Strawberry Sorbet

with Basil Granita

Pastry Chef Keris Kuwana | Las Vegas, NV


Adapted by StarChefs  |  April 2026  |  Photo: will Blunt

INGREDIENTS

Strawberry Sorbet:
Yield: 70 servings
4 pounds hulled strawberries
780 grams granulated sugar
3 grams kosher salt
260 grams trimoline
40 grams honey
210 grams lemon juice

Basil Granita:
Yield: 70 servings
800 grams ginger ale
45 grams granulated sugar
60 grams basil leaves
15 grams lemon juice
6 grams kosher salt

METHOD

For the Strawberry Sorbet:
Heat oven to 350°F. In a mixing bowl, combine 1.27 kilograms strawberries and 39 grams sugar. Season with salt. Cover and refrigerate 2 hours. In a separate mixing bowl, combine remaining strawberries and 78 grams sugar. Transfer to an aluminium foil-lined sheet tray and bake 20 minutes, or until juices are fully reduced.
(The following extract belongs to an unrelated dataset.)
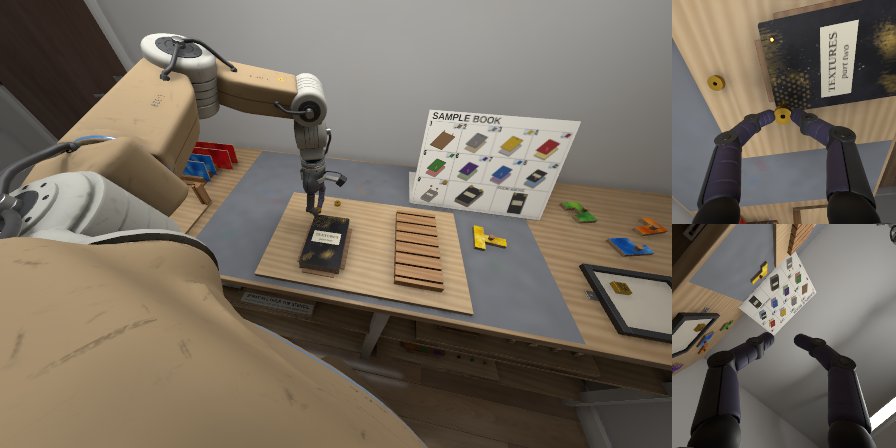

Let cool. In a saucepan over medium-high heat, bring remaining sugar, trimolline, honey, and 908 grams water to 185°F. Place over an ice bath and let cool. Using a Vitamix Commercial immersion blender, purée mixture until smooth. Pass through a chinois and transfer to bowl with chilled strawberry-sugar mixture. Stir to combine. Season with lemon juice and and salt. Blend again until mixture is fully emulsified. Cover and refrigerate overnight. The next day, process base in an ice cream machine according to manufacturer’s instructions. Transfer to nonreactive containers and freeze.

For the Basil Granita:
In a saucepan over medium heat, combine ginger ale and sugar. Cook until sugar is fully dissolved. Remove from heat and add basil. Cover and let steep 10 minutes. Transfer mixture to a Vitamix Commercial blender and pulse 15 seconds, or just enough to break up basil. Add remaining ingredients. Transfer mixture a shallow pan and freeze 3 hours, uncovered, scraping every 30 minutes until mixture is light and dry crystals form.

To Assemble and Serve:
Yield: 1 serving
Place 1 scoop Strawberry Sorbet into a small serving bowl. Top with 12 grams Basil Granita.